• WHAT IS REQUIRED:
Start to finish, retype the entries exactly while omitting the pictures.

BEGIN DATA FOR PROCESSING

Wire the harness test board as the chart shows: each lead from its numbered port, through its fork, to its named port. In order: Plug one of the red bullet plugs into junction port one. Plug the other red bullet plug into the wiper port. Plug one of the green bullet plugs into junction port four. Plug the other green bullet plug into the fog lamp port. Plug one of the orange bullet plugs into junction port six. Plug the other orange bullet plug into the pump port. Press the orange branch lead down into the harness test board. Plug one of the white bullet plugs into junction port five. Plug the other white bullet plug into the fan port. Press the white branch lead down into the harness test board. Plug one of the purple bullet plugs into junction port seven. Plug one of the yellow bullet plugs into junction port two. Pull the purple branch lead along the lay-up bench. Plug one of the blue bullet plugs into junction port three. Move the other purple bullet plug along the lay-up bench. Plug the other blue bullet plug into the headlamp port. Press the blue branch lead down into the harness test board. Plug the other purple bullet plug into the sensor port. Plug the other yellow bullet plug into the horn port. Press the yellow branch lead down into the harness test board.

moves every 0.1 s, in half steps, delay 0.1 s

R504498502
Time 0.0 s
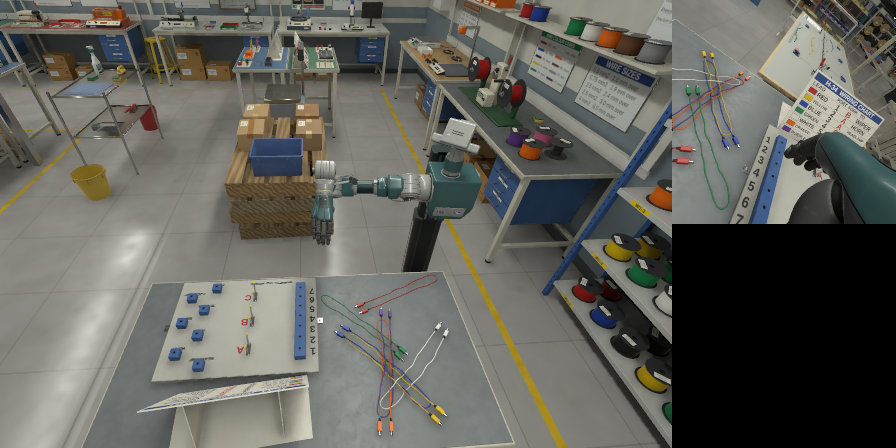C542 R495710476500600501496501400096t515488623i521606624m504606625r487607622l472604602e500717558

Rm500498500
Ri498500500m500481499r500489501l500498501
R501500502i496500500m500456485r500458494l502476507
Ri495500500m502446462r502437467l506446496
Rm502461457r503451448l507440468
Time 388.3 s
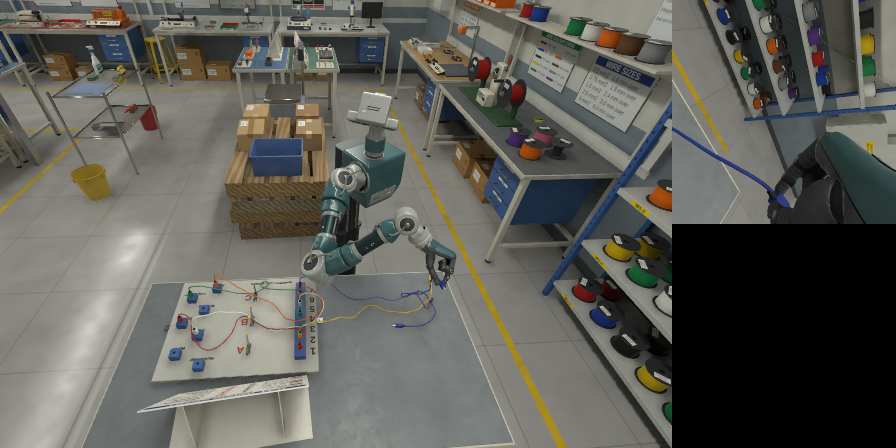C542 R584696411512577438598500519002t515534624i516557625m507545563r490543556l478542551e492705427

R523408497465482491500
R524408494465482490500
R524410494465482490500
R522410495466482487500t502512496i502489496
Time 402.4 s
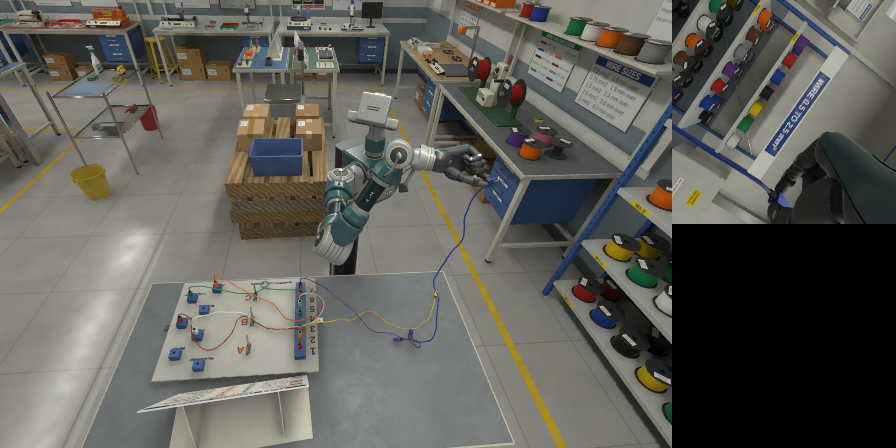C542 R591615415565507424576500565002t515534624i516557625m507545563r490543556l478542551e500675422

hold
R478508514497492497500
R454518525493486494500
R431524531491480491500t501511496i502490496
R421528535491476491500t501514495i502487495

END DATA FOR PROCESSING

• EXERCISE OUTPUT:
Wire the harness test board as the chart shows: each lead from its numbered port, through its fork, to its named port. In order: Plug one of the red bullet plugs into junction port one. Plug the other red bullet plug into the wiper port. Plug one of the green bullet plugs into junction port four. Plug the other green bullet plug into the fog lamp port. Plug one of the orange bullet plugs into junction port six. Plug the other orange bullet plug into the pump port. Press the orange branch lead down into the harness test board. Plug one of the white bullet plugs into junction port five. Plug the other white bullet plug into the fan port. Press the white branch lead down into the harness test board. Plug one of the purple bullet plugs into junction port seven. Plug one of the yellow bullet plugs into junction port two. Pull the purple branch lead along the lay-up bench. Plug one of the blue bullet plugs into junction port three. Move the other purple bullet plug along the lay-up bench. Plug the other blue bullet plug into the headlamp port. Press the blue branch lead down into the harness test board. Plug the other purple bullet plug into the sensor port. Plug the other yellow bullet plug into the horn port. Press the yellow branch lead down into the harness test board.

moves every 0.1 s, in half steps, delay 0.1 s

R504498502
Time 0.0 s
C542 R495710476500600501496501400096t515488623i521606624m504606625r487607622l472604602e500717558

Rm500498500
Ri498500500m500481499r500489501l500498501
R501500502i496500500m500456485r500458494l502476507
Ri495500500m502446462r502437467l506446496
Rm502461457r503451448l507440468
Time 388.3 s
C542 R584696411512577438598500519002t515534624i516557625m507545563r490543556l478542551e492705427

R523408497465482491500
R524408494465482490500
R524410494465482490500
R522410495466482487500t502512496i502489496
Time 402.4 s
C542 R591615415565507424576500565002t515534624i516557625m507545563r490543556l478542551e500675422

hold
R478508514497492497500
R454518525493486494500
R431524531491480491500t501511496i502490496
R421528535491476491500t501514495i502487495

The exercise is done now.